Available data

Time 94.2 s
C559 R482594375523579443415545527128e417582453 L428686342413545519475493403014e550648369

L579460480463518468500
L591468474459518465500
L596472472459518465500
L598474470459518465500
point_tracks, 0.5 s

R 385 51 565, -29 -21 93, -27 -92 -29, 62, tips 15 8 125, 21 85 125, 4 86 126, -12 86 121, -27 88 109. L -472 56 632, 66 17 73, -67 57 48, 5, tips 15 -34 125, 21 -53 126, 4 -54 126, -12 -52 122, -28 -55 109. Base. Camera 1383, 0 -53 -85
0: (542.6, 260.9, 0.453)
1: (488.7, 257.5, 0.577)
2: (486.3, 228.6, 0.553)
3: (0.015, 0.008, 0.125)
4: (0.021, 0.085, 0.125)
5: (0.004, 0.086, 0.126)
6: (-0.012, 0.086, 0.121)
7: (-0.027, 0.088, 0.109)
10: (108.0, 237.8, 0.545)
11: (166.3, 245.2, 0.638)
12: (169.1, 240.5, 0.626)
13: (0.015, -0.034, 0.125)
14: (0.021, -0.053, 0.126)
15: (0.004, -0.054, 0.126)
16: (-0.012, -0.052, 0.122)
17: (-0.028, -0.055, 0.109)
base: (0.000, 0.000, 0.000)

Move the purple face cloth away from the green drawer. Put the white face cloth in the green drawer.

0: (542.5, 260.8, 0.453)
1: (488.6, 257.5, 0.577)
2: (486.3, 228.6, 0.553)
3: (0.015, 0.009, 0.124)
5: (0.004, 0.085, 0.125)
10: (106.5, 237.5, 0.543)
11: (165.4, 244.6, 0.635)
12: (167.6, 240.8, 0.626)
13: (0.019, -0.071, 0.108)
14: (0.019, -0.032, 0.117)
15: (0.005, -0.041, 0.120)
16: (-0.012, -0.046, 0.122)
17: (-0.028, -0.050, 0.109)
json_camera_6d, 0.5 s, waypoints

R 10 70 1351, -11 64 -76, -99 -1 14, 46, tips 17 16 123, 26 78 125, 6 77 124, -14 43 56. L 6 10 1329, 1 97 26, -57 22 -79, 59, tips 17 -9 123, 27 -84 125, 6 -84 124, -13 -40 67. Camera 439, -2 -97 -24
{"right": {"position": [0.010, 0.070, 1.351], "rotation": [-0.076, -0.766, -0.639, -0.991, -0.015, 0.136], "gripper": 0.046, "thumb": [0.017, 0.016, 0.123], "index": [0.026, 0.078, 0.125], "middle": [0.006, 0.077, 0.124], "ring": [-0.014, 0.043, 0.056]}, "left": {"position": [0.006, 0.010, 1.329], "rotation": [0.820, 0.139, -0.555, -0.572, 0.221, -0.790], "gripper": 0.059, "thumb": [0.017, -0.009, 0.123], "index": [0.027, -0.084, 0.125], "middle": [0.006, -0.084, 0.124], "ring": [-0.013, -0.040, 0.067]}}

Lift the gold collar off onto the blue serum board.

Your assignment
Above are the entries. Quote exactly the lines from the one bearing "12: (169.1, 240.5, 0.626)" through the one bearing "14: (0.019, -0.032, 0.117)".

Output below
12: (169.1, 240.5, 0.626)
13: (0.015, -0.034, 0.125)
14: (0.021, -0.053, 0.126)
15: (0.004, -0.054, 0.126)
16: (-0.012, -0.052, 0.122)
17: (-0.028, -0.055, 0.109)
base: (0.000, 0.000, 0.000)

Move the purple face cloth away from the green drawer. Put the white face cloth in the green drawer.

0: (542.5, 260.8, 0.453)
1: (488.6, 257.5, 0.577)
2: (486.3, 228.6, 0.553)
3: (0.015, 0.009, 0.124)
5: (0.004, 0.085, 0.125)
10: (106.5, 237.5, 0.543)
11: (165.4, 244.6, 0.635)
12: (167.6, 240.8, 0.626)
13: (0.019, -0.071, 0.108)
14: (0.019, -0.032, 0.117)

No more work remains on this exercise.